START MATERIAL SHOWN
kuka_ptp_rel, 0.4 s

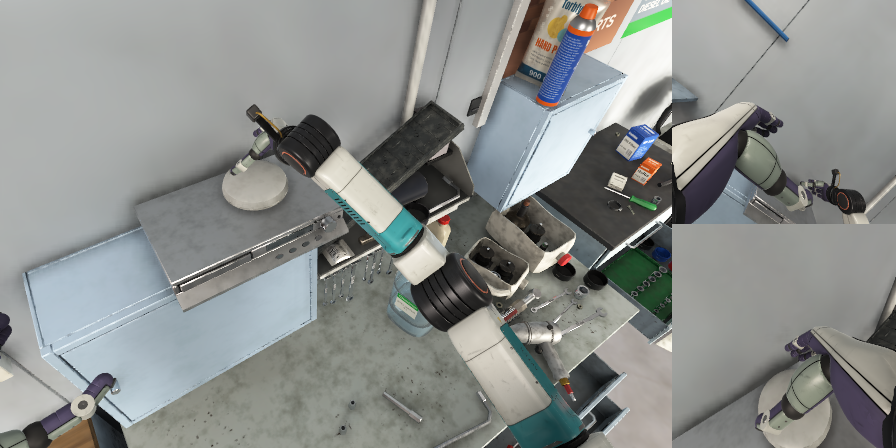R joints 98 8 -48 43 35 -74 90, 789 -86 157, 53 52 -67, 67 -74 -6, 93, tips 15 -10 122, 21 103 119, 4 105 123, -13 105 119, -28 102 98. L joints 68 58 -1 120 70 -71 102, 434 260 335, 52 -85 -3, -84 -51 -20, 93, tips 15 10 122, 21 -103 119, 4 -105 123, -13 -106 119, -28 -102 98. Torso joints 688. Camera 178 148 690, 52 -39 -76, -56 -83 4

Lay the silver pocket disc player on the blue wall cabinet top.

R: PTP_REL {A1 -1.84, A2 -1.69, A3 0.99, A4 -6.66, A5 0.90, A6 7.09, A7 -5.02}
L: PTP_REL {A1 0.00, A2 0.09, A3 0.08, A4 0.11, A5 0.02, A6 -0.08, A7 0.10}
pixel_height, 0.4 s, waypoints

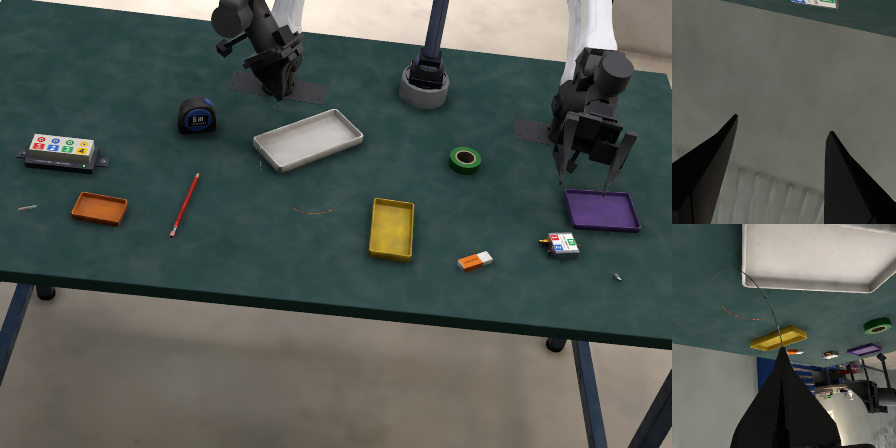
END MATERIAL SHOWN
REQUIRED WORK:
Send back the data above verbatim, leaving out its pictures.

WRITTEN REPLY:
kuka_ptp_rel, 0.4 s

R joints 98 8 -48 43 35 -74 90, 789 -86 157, 53 52 -67, 67 -74 -6, 93, tips 15 -10 122, 21 103 119, 4 105 123, -13 105 119, -28 102 98. L joints 68 58 -1 120 70 -71 102, 434 260 335, 52 -85 -3, -84 -51 -20, 93, tips 15 10 122, 21 -103 119, 4 -105 123, -13 -106 119, -28 -102 98. Torso joints 688. Camera 178 148 690, 52 -39 -76, -56 -83 4

Lay the silver pocket disc player on the blue wall cabinet top.

R: PTP_REL {A1 -1.84, A2 -1.69, A3 0.99, A4 -6.66, A5 0.90, A6 7.09, A7 -5.02}
L: PTP_REL {A1 0.00, A2 0.09, A3 0.08, A4 0.11, A5 0.02, A6 -0.08, A7 0.10}
pixel_height, 0.4 s, waypoints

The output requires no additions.